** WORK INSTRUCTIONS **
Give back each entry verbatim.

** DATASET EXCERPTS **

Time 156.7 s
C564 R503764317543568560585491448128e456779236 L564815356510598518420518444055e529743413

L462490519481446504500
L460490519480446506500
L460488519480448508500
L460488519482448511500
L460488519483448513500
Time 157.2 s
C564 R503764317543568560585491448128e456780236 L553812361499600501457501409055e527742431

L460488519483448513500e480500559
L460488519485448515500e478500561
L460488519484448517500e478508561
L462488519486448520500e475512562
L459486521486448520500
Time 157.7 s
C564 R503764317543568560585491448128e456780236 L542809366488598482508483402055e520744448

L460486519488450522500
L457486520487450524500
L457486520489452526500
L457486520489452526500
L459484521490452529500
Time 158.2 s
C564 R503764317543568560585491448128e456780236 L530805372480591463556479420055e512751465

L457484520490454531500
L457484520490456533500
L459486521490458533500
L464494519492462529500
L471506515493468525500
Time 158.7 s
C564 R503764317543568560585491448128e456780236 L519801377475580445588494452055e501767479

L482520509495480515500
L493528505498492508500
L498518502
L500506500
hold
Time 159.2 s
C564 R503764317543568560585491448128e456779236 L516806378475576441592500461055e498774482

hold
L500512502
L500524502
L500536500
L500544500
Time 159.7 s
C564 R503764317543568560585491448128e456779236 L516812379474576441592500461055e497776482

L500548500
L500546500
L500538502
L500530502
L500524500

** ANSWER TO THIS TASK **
Time 156.7 s
C564 R503764317543568560585491448128e456779236 L564815356510598518420518444055e529743413

L462490519481446504500
L460490519480446506500
L460488519480448508500
L460488519482448511500
L460488519483448513500
Time 157.2 s
C564 R503764317543568560585491448128e456780236 L553812361499600501457501409055e527742431

L460488519483448513500e480500559
L460488519485448515500e478500561
L460488519484448517500e478508561
L462488519486448520500e475512562
L459486521486448520500
Time 157.7 s
C564 R503764317543568560585491448128e456780236 L542809366488598482508483402055e520744448

L460486519488450522500
L457486520487450524500
L457486520489452526500
L457486520489452526500
L459484521490452529500
Time 158.2 s
C564 R503764317543568560585491448128e456780236 L530805372480591463556479420055e512751465

L457484520490454531500
L457484520490456533500
L459486521490458533500
L464494519492462529500
L471506515493468525500
Time 158.7 s
C564 R503764317543568560585491448128e456780236 L519801377475580445588494452055e501767479

L482520509495480515500
L493528505498492508500
L498518502
L500506500
hold
Time 159.2 s
C564 R503764317543568560585491448128e456779236 L516806378475576441592500461055e498774482

hold
L500512502
L500524502
L500536500
L500544500
Time 159.7 s
C564 R503764317543568560585491448128e456779236 L516812379474576441592500461055e497776482

L500548500
L500546500
L500538502
L500530502
L500524500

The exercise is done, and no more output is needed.